[Chronique d'une grosse 4] Grosse et malade chronique, la déchéance
Si on ajoutait un peu de validisme à notre grossophobie pour varier un peu les plaisirs ?
Tous les mois je vous parle grossophobie dans ma série Chronique d’une grosse. La série est réservée aux abonné·es premium.
Ca fait des années que je dis, et je ne suis sûrement pas la seule, que la grossophobie est une oppression qui se trouve sous l’ombrelle du validisme. On retrouve énormément de points communs entre l’oppression systémique des personnes grosses et l’oppression systémique des personnes handicapées : on retrouve des arguments, on retrouve le même jugement/dégoût pour le corps de ces personnes, on retrouve la même infantilisation, la même idée qu’on sait mieux que ces personnes ce qui est bon pour elles…

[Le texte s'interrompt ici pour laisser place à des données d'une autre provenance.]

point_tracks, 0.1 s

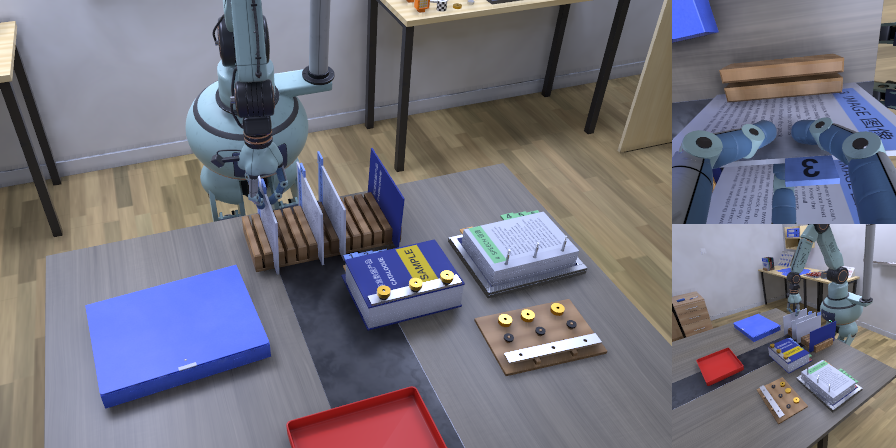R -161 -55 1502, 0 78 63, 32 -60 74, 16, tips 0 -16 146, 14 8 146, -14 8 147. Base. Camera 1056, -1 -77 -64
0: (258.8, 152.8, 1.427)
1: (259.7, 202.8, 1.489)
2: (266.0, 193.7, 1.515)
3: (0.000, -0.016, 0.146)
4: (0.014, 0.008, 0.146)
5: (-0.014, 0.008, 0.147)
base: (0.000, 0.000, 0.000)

Avant d’être handicapée1 quand je discutais avec des personnes qui subissaient du validisme, tout ça me semblait très proche de ce que je subissais avec la grossophobie, assez pour me convaincre que ces oppressions ont les mêmes racines.
En effet, un des arguments principaux des grossophobes quand iels harcèlent les gros·ses, parfois de façon dite bienveillante, parfois de façon ouvertement hostile, est la santé. Je ne compte plus le nombre de fois qu’on m’a dit que j’étais en train de détruire ma santé en refusant de perdre du poids2. Je serais incapable de vous raconter toutes les fois où les gens m’ont dit que j’allais mourir, très bientôt, parce que je ne faisais pas assez d’effort pour maigrir. J’attends avec impatience mes 40 ans, parce qu’on me promet depuis mes 20 ans que je ne les verrai pas… Mais je sais aussi qu’à 40 ans on me dira que je ne verrai pas mes 50 ans (le tout sans aucun fondement scientifique, bien sûr).
Cette sacro-sainte santé qu’on m’a agitée sous le nez toute ma vie, dès que j’ai commencé à prendre du poids, avant même que je commence à en prendre en fait, est une obsession de notre société. On vend à peu près tout et n’importe quoi pour être “healthy” (c’est encore mieux si on utilise l’anglais), de la crème quantique aux compléments alimentaires sans fin. Mais il y a une violence particulière destinée aux personnes qui ne font pas absolument tout ce qu’elles peuvent pour rentrer dans la jolie petite case qu’on considère comme “en bonne santé” (et qui n’a aucun sens scientifique).
Très tôt j’ai compris qu’en tant que femme grosse je n’avais le droit d’exister que si 1) je faisais absolument tout ce que je pouvais pour perdre du poids (on pouvait m’excuser le fait de ne pas réussir, mais il fallait que je me tue à la tâche) 2) si j’étais en bonne santé. Et pour ça, on visait des choses très spécifiques qu’on considère comme liées au poids : le diabète, la tension, le cholestérol, les problèmes de genoux… Toutes ces choses qu’on promet aux grosses et aux gros. Et pendant des années, je n’avais aucun de ces problèmes, et c’était devenu pour moi un vrai moyen de défense que d’utiliser cette “bonne santé” comme un bouclier contre les attaques grossophobes… Jusqu’au jour où je n’ai plus pu.